Consider the typical representation of a Hive table in the cloud depicted in the diagram above:

A Hive table consists of files in the cloud storage, and catalog information in the Hive Metastore. Consequently, users have to be assigned Roles/Keys for cloud storage as well as USER or ROLE with the Hive database. The authorization modules of the cloud storage and the database are separate, and it is very hard to keep them synchronized. A mapping or coordination is needed to manage the pairs of roles and use them effectively.

Qubole Security Model

Qubole has integrated cloud storage authorization with Hive authorization by introducing a new security model.
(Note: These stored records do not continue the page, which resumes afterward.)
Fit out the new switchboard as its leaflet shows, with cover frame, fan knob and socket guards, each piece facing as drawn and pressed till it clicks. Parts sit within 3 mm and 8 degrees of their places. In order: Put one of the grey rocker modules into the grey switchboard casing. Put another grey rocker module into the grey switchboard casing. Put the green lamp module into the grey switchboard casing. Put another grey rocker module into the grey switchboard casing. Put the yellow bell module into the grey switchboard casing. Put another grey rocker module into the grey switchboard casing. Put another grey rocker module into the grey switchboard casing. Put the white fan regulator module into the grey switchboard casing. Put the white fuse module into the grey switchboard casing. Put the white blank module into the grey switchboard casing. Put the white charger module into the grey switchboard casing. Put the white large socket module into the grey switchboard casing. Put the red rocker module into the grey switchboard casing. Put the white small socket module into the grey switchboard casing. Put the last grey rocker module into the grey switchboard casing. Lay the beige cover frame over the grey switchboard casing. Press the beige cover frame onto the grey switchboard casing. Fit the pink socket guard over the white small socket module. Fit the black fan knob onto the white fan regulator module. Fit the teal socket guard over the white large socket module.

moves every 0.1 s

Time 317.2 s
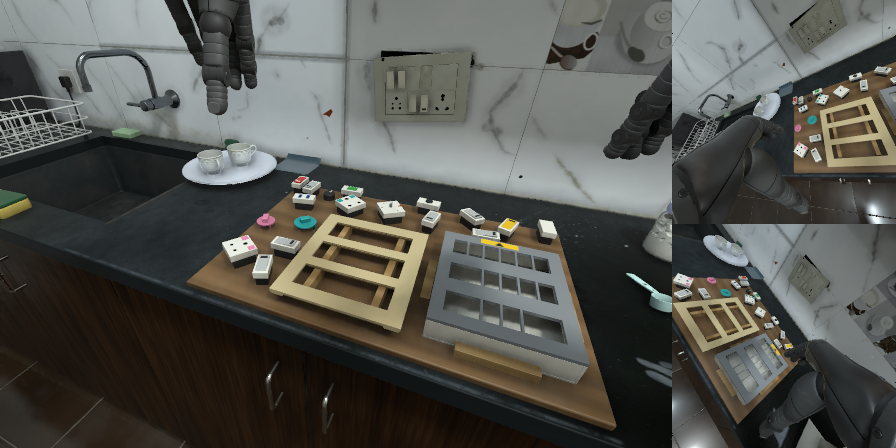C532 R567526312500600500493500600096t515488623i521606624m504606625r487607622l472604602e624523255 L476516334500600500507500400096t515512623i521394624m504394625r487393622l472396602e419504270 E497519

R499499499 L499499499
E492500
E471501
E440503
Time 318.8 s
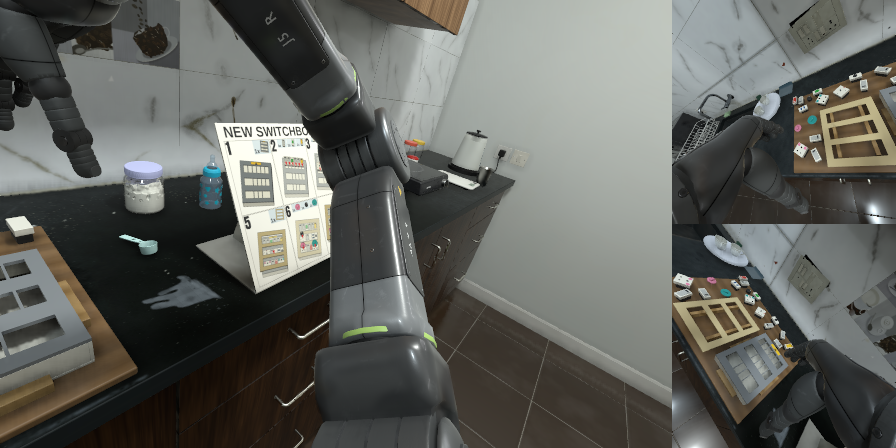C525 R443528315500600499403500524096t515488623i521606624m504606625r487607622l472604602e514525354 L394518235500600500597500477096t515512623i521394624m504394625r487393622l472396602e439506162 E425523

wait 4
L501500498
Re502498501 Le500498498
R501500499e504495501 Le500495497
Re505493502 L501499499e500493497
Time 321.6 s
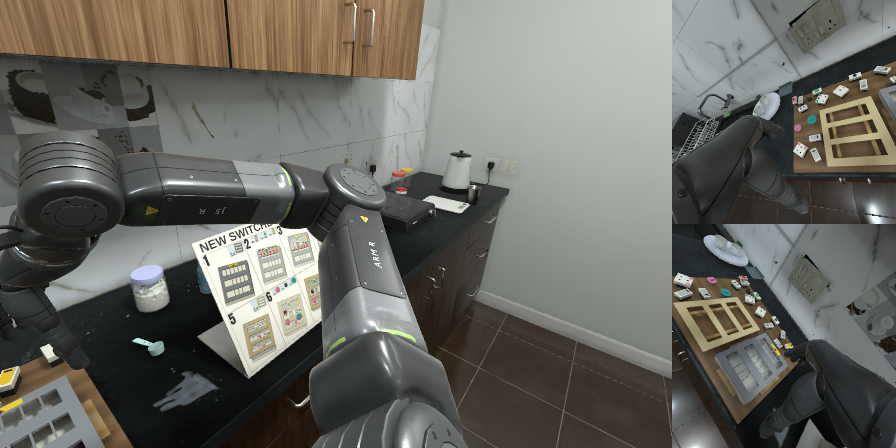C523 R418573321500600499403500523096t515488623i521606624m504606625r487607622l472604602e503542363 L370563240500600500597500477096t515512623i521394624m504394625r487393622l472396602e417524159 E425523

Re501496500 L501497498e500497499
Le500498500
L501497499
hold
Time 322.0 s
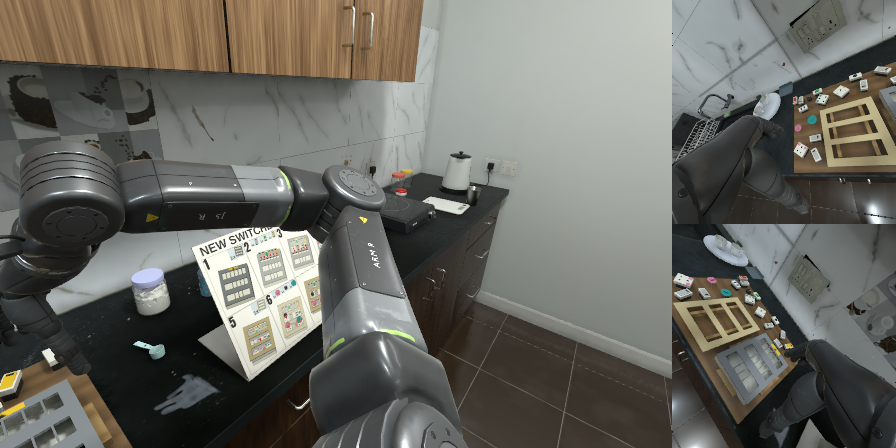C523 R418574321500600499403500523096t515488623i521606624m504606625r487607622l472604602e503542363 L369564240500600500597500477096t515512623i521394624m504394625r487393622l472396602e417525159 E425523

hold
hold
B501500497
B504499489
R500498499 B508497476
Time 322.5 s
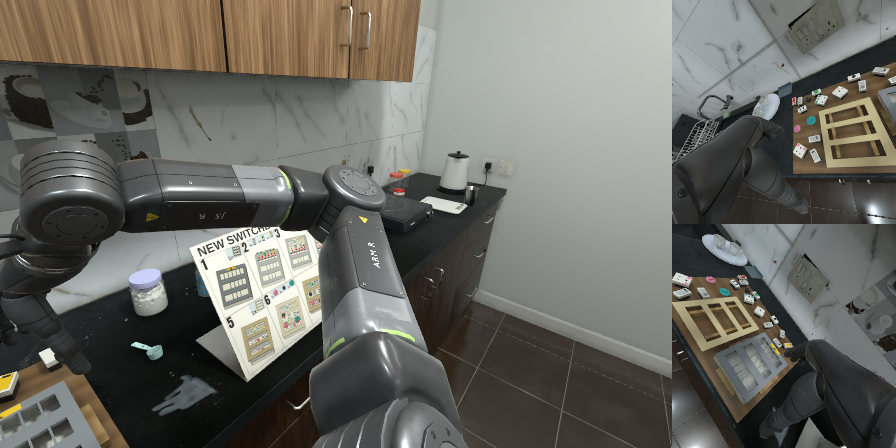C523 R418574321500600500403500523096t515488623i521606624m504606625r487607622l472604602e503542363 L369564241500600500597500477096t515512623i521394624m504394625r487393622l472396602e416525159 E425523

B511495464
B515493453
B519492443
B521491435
In QDS, users can choose between two models:

L1: User uses cloud storage permissions to control table access. Users may also combine SQL statements to define access policy and rules, but will mainly use such statements for error-proofing (e.g. in the case of a user accidentally dropping a table).
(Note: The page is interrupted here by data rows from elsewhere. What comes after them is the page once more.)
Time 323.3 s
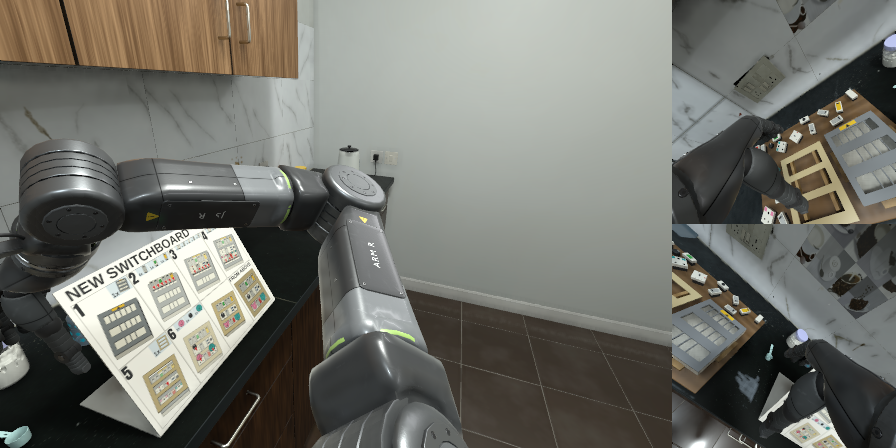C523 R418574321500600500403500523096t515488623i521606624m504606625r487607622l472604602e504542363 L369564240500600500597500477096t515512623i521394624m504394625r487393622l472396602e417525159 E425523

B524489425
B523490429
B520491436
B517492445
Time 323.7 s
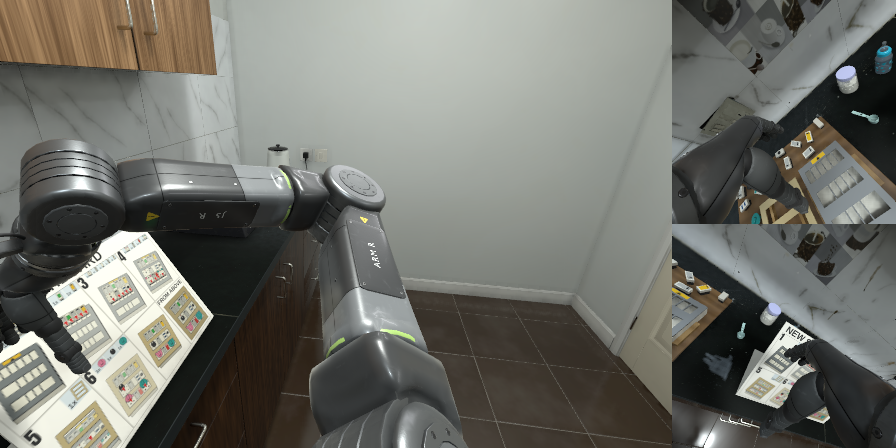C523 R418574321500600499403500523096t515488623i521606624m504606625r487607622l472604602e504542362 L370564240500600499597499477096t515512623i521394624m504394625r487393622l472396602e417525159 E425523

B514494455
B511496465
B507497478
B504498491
We’ll discuss the two models in detail below, using AWS S3 storage as an example.

L1: Cloud Storage Authorization(AWS)

If the organization has 2 tables:

Table	User Access	S3 location
A	User1	s3://org/datawarehouse/tables/A
B	User2	s3://org/datawarehouse/tables/B

What administrator needs to define in User1 and User2’s IAM policy:

For user1’s IAM role:

...

{
"Effect": "Allow",
"Action": [
"s3:PutObject",
"s3:GetObject",
"s3:DeleteObject"
],
"Resource": "arn:aws:s3:::org/datawarehouse/tables/A/*"
},

...

For user2’s IAM-role:

...

{
"Effect": "Allow",
"Action": [
"s3:PutObject",
"s3:GetObject",
"s3:DeleteObject"
],
"Resource": "arn:aws:s3:::org/datawarehouse/tables/B/*"
},

...

Some issues with L1:

Fine-Grained Data Access Control	Cannot support because users get access to the entire set of files.
Storage Administrator Maintenance	Need to create IAM roles per user or user group to define data directory access according to table access. In the case of any directory restructure, need to update the IAM policies.
Auditing	At file level, which could be verbose (imagine a join across multiple tables, multiple partitions).
DBA	Either do nothing or redo authorization policies via SQL statement as error-proofing.

L2: Qubole SQL Authorization

L2’s design principle is to provide Database Administrators with a unified view of database and storage permissions. No coordination with cloud storage administrators is needed.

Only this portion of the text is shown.